Durante el imperio romano de 15 siglos (27 a. C. hasta 1453) se usaron monedas de: oro, plata, cobre o bronce y se limaban las piezas para quitarles parte del contenido o se disminuía el peso o las proporciones de los metales nobles, siendo esas prácticas causantes de inflación y de la caída del imperio.

Dante Alighieri en la Divina Comedia, publicada en los años 1300, asigna la décima fosa del octavo círculo del infierno para castigar a los tramposos, pero a los falsificadores de monedas les completaba el castigo con sed insaciable e hidropesía, que es una enfermedad desfigurante al inflar como sapos a las personas, quizás en alegoría a la inflación que sufre la economía, por el manejo de dinero sin valor.
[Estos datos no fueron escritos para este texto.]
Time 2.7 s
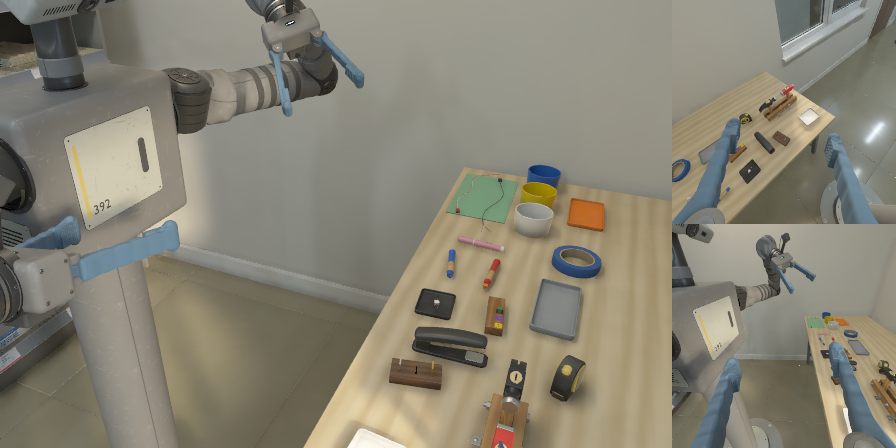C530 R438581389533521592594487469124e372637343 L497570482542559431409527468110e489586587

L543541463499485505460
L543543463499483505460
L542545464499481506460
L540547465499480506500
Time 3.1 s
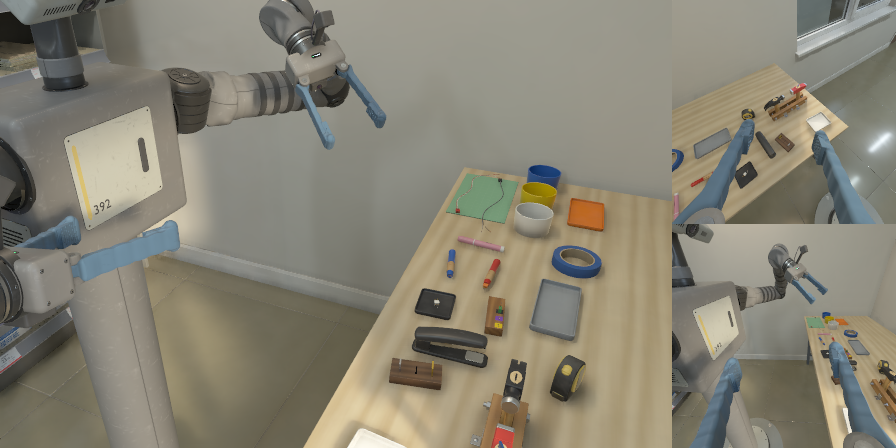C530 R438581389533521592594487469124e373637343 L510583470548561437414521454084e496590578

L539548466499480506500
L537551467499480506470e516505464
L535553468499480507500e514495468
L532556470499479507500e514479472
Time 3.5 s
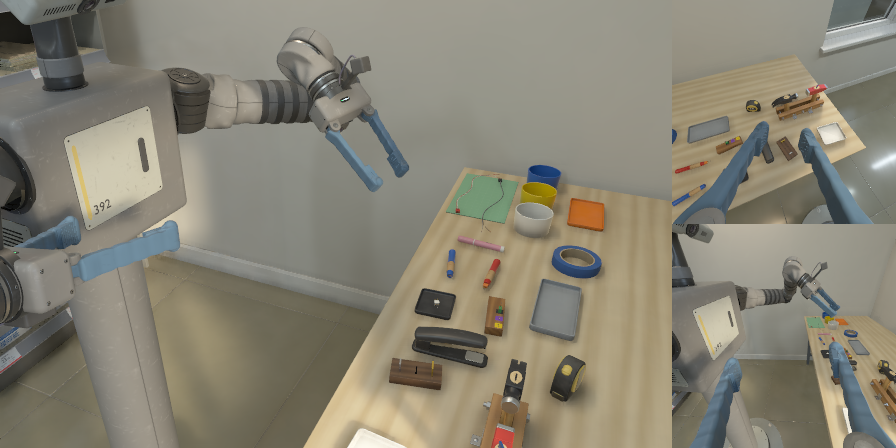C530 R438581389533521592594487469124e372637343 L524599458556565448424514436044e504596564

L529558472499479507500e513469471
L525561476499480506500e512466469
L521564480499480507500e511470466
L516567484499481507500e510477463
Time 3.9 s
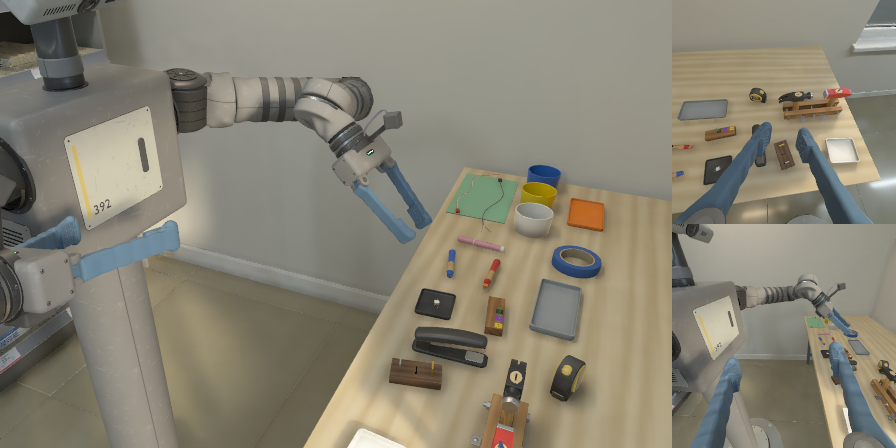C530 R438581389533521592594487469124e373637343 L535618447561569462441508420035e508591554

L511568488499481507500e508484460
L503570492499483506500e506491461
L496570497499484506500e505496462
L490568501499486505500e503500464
En Inglaterra, a causa de la existencia de muchos falsificadores, en 1696 a Sir Isaac Newton, padre de: la física clásica, la teoría gravitatoria y el cálculo diferencial, se le asignó el cargo de director de la casa de la moneda y ahí propuso una paridad oro/plata, sugirió hacer marcas en los bordes de las monedas y envió a varios falsificadores a la horca; pero a pesar de ser un científico, en 1721 perdió 20.000 libras que había invertido en bonos de deuda, con la burbuja especulativa de los mares del sur, afirmando: “puedo calcular el movimiento de los cuerpos celestes, pero no la locura de la gente”.

David Hume filósofo inglés, en 1752 inspirado por las investigaciones de Newton propone el patrón oro clásico, mediante un mecanismo flujo especie-dinero, para mantener la inflación relativamente estable y generar equilibrio en la balanza de pagos entre países, pero con la excusa del riesgo en el transporte del oro, los bancos centrales se quedaban con él y entregaban pagarés que eran promesas de redención con oro físico y así nace el concepto de reserva fraccionaria, que consiste en hacer promesas de pago por encima de los montos de las reservas reales, creando un tipo de dinero inorgánico, que luego originó el dinero fiat sin respaldo.

El patrón oro estuvo vigente en el siglo XIX hasta 1914, cuando las monedas colapsaron por la primera guerra mundial, aunque en el período entre guerras algunos países regresaron al patrón oro, pero con la segunda guerra mundial las monedas quedaron nuevamente destruidas y en 1944 con los acuerdos de Bretton Woods, se implantó el patrón dólar redimible por oro hasta 1971 y a partir de ese año, todas las monedas de reserva mundial son dinero fiat, donde la promesa es pagar por un billete con otros billetes o compensar cifras con otras cifras, sin que medie algún metal noble como respaldo.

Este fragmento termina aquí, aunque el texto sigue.